Base Salary and Increases
In establishing executive officer salaries and increases, the Compensation Committee considers individual performance and responsibility, the relationship of base pay to the existing salary market, and increases in functional responsibility related to the growth of the Bank. The decision to increase base pay is recommended by the Chief Executive Officer and evaluated and approved by the Compensation Committee.

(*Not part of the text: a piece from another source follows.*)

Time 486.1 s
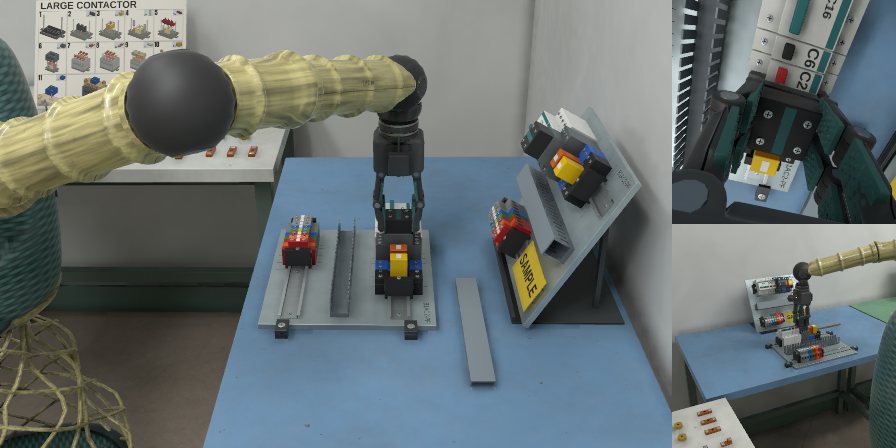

It is further ratified by the full Board of Directors. Information regarding salaries paid by other financial institutions is obtained through formal salary surveys, information from benefits consultants and other means and is used in the decision process to ensure competitiveness with the Company’s peers and competitors.
The Company’s general philosophy is to provide a comprehensive total benefits package that is competitive with other banks and bank holding companies of similar size in the Southeast.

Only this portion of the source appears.